After that… You’ve got something approaching a working and worthwhile system, one that actually BUILDS on the successes and failures of both your own platform, and others who have avoided similar situations.
Flooding of shoddy promises on Kickstarter is far less prevalent (Citation Needed, but seems a reasonable assumption) than on Steam, because Kickstarter actually requires that you put your money where your mouth is.

Either way, Steam will still need better discoverability to compensate for the crap they’ve already taken on board.

Source: http://www.evilenglish.net/wp-content/uploads/2014/07/needle_haystack.jpg
(Finding a good game on Steam is becoming increasingly like finding the proverbial needle)

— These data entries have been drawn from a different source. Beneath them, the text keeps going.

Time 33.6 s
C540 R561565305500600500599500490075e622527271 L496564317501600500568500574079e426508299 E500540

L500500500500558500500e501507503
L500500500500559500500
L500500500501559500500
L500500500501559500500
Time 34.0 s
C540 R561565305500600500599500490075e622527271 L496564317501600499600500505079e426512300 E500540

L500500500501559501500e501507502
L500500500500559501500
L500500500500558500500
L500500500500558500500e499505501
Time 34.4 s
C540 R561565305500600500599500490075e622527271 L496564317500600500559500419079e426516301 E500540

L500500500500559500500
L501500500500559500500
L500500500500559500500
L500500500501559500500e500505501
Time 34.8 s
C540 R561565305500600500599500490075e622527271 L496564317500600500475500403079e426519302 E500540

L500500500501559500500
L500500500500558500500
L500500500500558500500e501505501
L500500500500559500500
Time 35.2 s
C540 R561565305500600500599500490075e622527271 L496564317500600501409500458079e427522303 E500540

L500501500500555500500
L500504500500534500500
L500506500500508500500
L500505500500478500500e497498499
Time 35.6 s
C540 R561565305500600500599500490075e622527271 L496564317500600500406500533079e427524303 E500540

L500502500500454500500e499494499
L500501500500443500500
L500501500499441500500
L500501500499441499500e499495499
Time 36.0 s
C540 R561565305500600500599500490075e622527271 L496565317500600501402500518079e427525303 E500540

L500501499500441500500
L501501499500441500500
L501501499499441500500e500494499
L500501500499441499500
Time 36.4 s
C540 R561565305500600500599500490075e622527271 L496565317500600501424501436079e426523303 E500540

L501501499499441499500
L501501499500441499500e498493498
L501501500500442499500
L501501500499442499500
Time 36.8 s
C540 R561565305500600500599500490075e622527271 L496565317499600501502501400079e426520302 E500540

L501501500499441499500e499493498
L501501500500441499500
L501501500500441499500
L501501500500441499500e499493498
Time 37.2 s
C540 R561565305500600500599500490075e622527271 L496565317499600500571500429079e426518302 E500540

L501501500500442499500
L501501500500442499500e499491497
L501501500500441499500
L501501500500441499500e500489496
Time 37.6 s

Even just adding better filtering capabilities would help! I am constantly seeing games tagged as VR even though I have no VR hardware, because I’ve hit the limit of tags I’m ALLOWED to filter out of my discovery queue. This is so limiting that I’ve had to try to take the more general tags over the more specific (‘Arcade’ instead of ‘Arcade Puzzler’ and ‘Arcade Shooter’ and whatnot), which does not always exclude the more specific tags because often the ‘parent tag’ is not applied to the game…

I’ve even come across games that have mentioned a filtered tag in the first paragraph of the description as a core gameplay element, that should have been excluded, but do not have it as an actual tag.

 

Don’t get me wrong, I love Steam. I don’t have to make a trip to the shops to get new games. I can look up gameplay videos to check the game out without having to go back-and-forth between home and the game store. I don’t have to worry about where I put my game discs… It’s all very convenient from a Content Distribution standpoint.

But these days it’s acting more as a warehouse than a storefront.
I’ll do all my browsing and discovering on YouTube, or Facebook, or gaming magazines, or something, and only go to Steam to actually buy the thing. While that doesn’t get them any less money on the surface, diversification of discovery sources makes it that much harder for genuinely good games to be recognised. This forces developers to chase Youtubers, and magazines, and viral fame, or they risk having those products sit on the Steam catalogue unsold because no-one ever looks there anymore.

Source: http://www.myquotesclub.com/wp-content/uploads/2015/11/Hope-springs-eternal.jpg
(There is always hope, I hope)

Valve have got the right idea clamping down on the number of games that actually make it onto the Steam catalogue, though I do question their implementation, but they still need to give us the tools to better sift through what’s already gotten through before they can become relevant in that area again.